Over time I have come to realise that while I do need solitary periods to read, study and engage in introspection, I also crave for the company of others – a desire to interact with them, to learn from them as well as how they live and to explore whether I can make a positive difference to make their lot better.  Within a school setting, an excellent teacher doubles her/his joy if, on top of delivering an outstanding lesson, shares strategies with colleagues to help them do the same.

But individuals – as individuals – are equally important.  Individuals invented cures for cholera and smallpox, the light bulb, the steam engine and the locomotive. Marie Curie discovered radium and polonium.

My third value is one where all humans have equal access to opportunities to develop and are treated fairly.     There are, of course, myriad interpretations to “fairness”.   Is it giving all their due or does it mean giving them what they need? What is a fair salary?  Should a fire-fighter’s or nurse’s work be less valued than that of a venture capitalist, a banker or a lawyer?

In the late 1960s a group of women demonstrated in Dagenham against the unfair treatment they received.  Their demonstrations spawned the Equal Pay Act 1970.   However, even though female employment has reached an all-time high in 2014 of 67.6% in the UK, on average, women continue to earn £97.00 a week less than men.  Also, only 24.5% of court judges are women. There are eight women (21.9%) out of 38 judges in the appeal court and just one – Baroness Hale – out of 12 Supreme Court justices (8.33%).  We still have a long way to go.

The lot of people with disabilities and special needs and those from ethnic minorities has improved considerably, but there is much to be done yet.

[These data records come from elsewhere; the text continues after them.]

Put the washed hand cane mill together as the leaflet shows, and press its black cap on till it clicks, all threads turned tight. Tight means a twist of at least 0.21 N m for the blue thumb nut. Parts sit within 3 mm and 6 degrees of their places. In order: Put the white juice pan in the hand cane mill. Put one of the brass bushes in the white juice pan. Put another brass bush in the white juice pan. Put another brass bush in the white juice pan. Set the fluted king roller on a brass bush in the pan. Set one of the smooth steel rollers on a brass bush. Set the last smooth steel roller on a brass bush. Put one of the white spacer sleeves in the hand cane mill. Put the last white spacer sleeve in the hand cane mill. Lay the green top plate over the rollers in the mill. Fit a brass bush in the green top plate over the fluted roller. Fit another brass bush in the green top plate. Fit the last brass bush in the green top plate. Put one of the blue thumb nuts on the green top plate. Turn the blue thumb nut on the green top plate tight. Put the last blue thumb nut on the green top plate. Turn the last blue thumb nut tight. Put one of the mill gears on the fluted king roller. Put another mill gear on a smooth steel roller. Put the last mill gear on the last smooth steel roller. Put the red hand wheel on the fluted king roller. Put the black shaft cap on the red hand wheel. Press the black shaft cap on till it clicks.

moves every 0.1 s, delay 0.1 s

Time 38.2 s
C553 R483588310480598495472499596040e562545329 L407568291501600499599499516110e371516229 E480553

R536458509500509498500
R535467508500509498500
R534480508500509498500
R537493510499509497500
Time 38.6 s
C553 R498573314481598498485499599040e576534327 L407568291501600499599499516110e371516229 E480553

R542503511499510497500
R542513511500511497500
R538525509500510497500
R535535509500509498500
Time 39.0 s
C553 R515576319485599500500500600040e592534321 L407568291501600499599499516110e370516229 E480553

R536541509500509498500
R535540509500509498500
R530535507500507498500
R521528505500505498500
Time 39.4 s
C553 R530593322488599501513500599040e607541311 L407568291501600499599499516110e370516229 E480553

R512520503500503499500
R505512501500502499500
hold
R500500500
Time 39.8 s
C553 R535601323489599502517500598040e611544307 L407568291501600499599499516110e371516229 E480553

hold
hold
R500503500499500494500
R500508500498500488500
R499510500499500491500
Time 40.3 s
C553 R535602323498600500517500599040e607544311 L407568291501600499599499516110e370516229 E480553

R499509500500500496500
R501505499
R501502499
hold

And now for the final value. Those that are at the cutting edge of developing a school – i.e. headteachers, staff and governors (in conjunction with parents and carers) – have a responsibility to operate with civility, selflessness and integrity.   Such qualities must be practised rather than preached.  It is curious that in politics, the Tories “preach” morality and their politicians are often caught in the wrong beds.  Labour adherents, on the other hand, are keen to distribute resources and wealth equitably but are often exposed for fraud.

The school funding that the governors and headteacher control, as also the school itself, is held in trust for the pupils. The unwritten rule is that it must be used in the best possible manner in the pupils’ interests.   The education we provide is to give our youngsters opportunities to flap their wings and fly high.   And what is more, all adults in a school setting must walk the talk.  If teachers wish children to be polite, they have to polite to the youngsters – first.   “Thank you” and “sorry” must trip off the tongue when needed and not sounded grudgingly.  The final watchwords – based on this value system – have to be “Do what I do.”   What is not tenable is “Do what I say.”

Before closing, I commend the poem by the founder of The Quantum Life Institute, Diana Loomans, to the reader.  It is underpinned with the values that I wish all of us can espouse.

“If I had my child to raise over again,

I’d finger paint more, and point the finger less.

I’d do less correcting and more connecting.

I’d take my eyes off my watch, and watch with my eyes.

I would care to know less, and know to care more.

I’d take more hikes and fly more kites.

I’d stop playing serious, and seriously play.

I’d run through more fields and gaze at more stars.

I’d do more hugging and less tugging.

I would be firm less often, and affirm much more.

I’d build self-esteem first, and the house later.

I’d teach less about the love of power and more about the power of love.

It matters not whether my child is big or small.

From this day forth, I’ll cherish it all.”

The ideas captured in the poem are compelling.   What can be more valuable?